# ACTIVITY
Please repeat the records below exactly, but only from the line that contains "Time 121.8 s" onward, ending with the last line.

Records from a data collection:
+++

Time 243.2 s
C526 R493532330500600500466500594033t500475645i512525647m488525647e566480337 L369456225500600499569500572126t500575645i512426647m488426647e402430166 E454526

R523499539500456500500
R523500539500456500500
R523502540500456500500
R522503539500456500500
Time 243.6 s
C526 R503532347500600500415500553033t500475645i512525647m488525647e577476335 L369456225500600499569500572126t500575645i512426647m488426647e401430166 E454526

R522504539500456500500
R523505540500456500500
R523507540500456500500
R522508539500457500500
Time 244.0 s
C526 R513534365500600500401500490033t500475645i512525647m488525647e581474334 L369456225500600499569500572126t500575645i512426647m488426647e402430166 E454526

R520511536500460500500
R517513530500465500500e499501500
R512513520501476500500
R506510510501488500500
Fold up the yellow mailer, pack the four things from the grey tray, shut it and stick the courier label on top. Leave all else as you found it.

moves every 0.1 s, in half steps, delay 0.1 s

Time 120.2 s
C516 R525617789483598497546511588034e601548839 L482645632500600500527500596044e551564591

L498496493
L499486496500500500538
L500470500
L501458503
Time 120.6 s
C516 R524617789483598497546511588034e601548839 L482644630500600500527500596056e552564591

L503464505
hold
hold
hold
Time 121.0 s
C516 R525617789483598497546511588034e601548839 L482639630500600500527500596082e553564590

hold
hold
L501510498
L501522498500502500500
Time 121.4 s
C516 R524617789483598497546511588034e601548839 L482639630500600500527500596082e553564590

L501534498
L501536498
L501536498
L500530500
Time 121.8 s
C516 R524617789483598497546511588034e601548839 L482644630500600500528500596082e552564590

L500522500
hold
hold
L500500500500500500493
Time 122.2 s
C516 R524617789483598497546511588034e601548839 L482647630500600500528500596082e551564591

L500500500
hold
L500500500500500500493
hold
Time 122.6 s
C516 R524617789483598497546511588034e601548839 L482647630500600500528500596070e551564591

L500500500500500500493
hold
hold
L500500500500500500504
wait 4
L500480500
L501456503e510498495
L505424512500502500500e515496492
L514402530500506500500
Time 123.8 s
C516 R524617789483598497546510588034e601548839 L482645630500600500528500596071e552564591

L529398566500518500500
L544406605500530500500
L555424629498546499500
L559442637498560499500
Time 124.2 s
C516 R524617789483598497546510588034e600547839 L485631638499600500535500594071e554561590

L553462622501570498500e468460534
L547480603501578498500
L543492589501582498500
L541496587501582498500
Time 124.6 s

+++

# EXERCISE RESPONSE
Time 121.8 s
C516 R524617789483598497546511588034e601548839 L482644630500600500528500596082e552564590

L500522500
hold
hold
L500500500500500500493
Time 122.2 s
C516 R524617789483598497546511588034e601548839 L482647630500600500528500596082e551564591

L500500500
hold
L500500500500500500493
hold
Time 122.6 s
C516 R524617789483598497546511588034e601548839 L482647630500600500528500596070e551564591

L500500500500500500493
hold
hold
L500500500500500500504
wait 4
L500480500
L501456503e510498495
L505424512500502500500e515496492
L514402530500506500500
Time 123.8 s
C516 R524617789483598497546510588034e601548839 L482645630500600500528500596071e552564591

L529398566500518500500
L544406605500530500500
L555424629498546499500
L559442637498560499500
Time 124.2 s
C516 R524617789483598497546510588034e600547839 L485631638499600500535500594071e554561590

L553462622501570498500e468460534
L547480603501578498500
L543492589501582498500
L541496587501582498500
Time 124.6 s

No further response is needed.